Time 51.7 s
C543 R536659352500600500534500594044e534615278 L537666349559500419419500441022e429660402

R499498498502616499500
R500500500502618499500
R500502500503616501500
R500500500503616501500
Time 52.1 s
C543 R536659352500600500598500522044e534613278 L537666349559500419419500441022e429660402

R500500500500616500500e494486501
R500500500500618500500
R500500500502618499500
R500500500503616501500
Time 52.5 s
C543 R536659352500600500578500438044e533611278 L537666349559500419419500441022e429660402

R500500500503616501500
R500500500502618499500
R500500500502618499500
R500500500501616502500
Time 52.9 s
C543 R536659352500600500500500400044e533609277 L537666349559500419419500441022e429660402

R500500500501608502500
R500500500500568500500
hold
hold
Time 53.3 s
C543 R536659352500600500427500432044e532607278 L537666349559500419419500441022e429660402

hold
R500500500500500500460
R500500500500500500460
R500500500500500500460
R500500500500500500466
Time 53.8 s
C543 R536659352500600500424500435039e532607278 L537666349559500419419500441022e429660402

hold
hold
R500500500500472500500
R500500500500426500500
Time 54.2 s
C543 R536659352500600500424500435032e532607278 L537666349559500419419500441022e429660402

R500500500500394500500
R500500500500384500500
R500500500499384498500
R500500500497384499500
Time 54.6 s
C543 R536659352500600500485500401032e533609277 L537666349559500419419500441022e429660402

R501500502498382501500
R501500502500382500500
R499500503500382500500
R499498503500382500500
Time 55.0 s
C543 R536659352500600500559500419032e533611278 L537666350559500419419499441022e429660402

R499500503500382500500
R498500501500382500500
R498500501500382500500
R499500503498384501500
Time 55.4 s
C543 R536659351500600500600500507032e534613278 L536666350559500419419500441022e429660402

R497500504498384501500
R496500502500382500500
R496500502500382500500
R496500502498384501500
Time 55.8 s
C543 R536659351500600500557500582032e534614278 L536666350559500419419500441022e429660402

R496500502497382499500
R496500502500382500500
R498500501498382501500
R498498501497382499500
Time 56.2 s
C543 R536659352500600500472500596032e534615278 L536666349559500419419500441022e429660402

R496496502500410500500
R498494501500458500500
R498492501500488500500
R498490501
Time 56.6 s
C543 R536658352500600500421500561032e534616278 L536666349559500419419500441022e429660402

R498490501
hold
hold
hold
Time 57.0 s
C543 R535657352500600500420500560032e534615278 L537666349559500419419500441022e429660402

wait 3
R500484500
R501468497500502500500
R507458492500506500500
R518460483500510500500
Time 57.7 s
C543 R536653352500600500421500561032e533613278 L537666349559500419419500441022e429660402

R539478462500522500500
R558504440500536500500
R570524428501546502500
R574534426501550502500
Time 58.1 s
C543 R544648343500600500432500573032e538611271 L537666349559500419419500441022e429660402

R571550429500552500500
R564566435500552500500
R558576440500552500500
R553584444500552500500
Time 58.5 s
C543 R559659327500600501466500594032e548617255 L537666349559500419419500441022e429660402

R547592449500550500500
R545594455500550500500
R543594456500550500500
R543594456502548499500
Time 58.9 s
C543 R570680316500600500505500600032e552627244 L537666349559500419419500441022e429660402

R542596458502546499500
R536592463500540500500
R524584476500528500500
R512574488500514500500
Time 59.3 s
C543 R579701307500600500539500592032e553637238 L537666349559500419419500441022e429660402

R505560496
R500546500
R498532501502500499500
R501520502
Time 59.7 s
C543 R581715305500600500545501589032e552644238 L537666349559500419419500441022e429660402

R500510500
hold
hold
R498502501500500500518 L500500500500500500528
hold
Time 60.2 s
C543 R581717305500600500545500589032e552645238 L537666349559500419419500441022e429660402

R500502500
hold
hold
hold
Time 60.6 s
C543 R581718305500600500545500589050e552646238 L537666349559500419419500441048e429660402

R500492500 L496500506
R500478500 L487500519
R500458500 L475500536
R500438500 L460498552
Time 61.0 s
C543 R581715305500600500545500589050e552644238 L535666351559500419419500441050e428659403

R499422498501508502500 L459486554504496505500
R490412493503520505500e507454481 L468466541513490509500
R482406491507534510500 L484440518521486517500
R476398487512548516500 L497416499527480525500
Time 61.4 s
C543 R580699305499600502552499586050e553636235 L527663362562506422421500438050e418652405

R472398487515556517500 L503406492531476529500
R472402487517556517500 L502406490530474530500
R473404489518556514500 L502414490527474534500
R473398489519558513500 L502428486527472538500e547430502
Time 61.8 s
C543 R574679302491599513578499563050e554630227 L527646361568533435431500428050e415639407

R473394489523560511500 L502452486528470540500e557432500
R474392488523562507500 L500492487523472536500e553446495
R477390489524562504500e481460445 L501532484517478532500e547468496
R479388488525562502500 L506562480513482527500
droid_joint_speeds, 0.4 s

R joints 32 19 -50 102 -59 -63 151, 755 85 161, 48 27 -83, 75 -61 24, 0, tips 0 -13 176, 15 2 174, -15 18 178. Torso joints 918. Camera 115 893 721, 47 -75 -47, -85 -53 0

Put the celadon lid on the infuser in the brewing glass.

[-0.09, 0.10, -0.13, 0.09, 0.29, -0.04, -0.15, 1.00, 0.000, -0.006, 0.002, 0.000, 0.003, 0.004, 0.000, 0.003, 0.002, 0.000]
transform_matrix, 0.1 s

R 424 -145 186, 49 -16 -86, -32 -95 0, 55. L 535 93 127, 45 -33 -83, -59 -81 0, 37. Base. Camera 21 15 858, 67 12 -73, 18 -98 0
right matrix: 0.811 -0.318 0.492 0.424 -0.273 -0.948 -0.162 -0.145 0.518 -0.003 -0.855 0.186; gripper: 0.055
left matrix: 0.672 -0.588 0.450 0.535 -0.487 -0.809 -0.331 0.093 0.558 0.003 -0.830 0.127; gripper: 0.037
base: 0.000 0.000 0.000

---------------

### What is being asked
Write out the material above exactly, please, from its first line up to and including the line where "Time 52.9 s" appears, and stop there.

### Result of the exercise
Time 51.7 s
C543 R536659352500600500534500594044e534615278 L537666349559500419419500441022e429660402

R499498498502616499500
R500500500502618499500
R500502500503616501500
R500500500503616501500
Time 52.1 s
C543 R536659352500600500598500522044e534613278 L537666349559500419419500441022e429660402

R500500500500616500500e494486501
R500500500500618500500
R500500500502618499500
R500500500503616501500
Time 52.5 s
C543 R536659352500600500578500438044e533611278 L537666349559500419419500441022e429660402

R500500500503616501500
R500500500502618499500
R500500500502618499500
R500500500501616502500
Time 52.9 s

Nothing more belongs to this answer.